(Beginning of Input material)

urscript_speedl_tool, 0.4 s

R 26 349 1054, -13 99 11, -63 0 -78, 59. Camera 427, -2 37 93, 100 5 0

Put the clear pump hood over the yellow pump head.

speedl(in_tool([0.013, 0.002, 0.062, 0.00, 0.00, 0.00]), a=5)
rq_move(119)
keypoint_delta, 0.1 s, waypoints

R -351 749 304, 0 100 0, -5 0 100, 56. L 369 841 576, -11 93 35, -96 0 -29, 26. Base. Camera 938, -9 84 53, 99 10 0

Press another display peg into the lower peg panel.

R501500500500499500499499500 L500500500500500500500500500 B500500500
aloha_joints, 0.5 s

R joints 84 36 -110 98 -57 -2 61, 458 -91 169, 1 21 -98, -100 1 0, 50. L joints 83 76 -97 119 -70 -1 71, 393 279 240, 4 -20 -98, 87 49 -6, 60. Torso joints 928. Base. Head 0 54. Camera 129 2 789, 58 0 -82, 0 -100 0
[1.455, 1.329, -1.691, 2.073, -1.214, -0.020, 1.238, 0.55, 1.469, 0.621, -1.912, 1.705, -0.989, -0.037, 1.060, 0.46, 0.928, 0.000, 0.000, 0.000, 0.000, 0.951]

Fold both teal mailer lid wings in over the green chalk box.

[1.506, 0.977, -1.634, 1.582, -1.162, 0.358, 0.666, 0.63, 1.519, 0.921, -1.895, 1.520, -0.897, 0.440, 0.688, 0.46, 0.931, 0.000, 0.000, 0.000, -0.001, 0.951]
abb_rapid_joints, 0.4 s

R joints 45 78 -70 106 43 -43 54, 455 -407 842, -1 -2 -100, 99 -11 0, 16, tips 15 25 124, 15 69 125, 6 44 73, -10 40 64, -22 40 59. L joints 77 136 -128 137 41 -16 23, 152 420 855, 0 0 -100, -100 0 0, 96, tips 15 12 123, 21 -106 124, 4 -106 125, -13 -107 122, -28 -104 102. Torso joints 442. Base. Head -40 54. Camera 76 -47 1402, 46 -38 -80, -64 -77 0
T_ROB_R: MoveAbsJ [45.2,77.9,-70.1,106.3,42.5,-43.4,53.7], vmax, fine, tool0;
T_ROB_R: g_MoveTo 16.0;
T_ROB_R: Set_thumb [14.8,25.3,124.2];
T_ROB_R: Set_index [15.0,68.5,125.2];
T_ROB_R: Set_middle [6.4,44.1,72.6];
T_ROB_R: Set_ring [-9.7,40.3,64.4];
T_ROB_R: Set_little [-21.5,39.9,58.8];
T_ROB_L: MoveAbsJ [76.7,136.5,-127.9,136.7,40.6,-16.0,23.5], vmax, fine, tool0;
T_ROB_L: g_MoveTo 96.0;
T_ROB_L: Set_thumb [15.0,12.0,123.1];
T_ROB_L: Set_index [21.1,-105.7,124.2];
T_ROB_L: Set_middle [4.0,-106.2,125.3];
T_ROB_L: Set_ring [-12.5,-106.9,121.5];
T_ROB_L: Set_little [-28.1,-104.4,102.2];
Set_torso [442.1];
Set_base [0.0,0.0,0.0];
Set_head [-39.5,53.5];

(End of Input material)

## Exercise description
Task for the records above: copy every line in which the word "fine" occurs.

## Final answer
T_ROB_R: MoveAbsJ [45.2,77.9,-70.1,106.3,42.5,-43.4,53.7], vmax, fine, tool0;
T_ROB_L: MoveAbsJ [76.7,136.5,-127.9,136.7,40.6,-16.0,23.5], vmax, fine, tool0;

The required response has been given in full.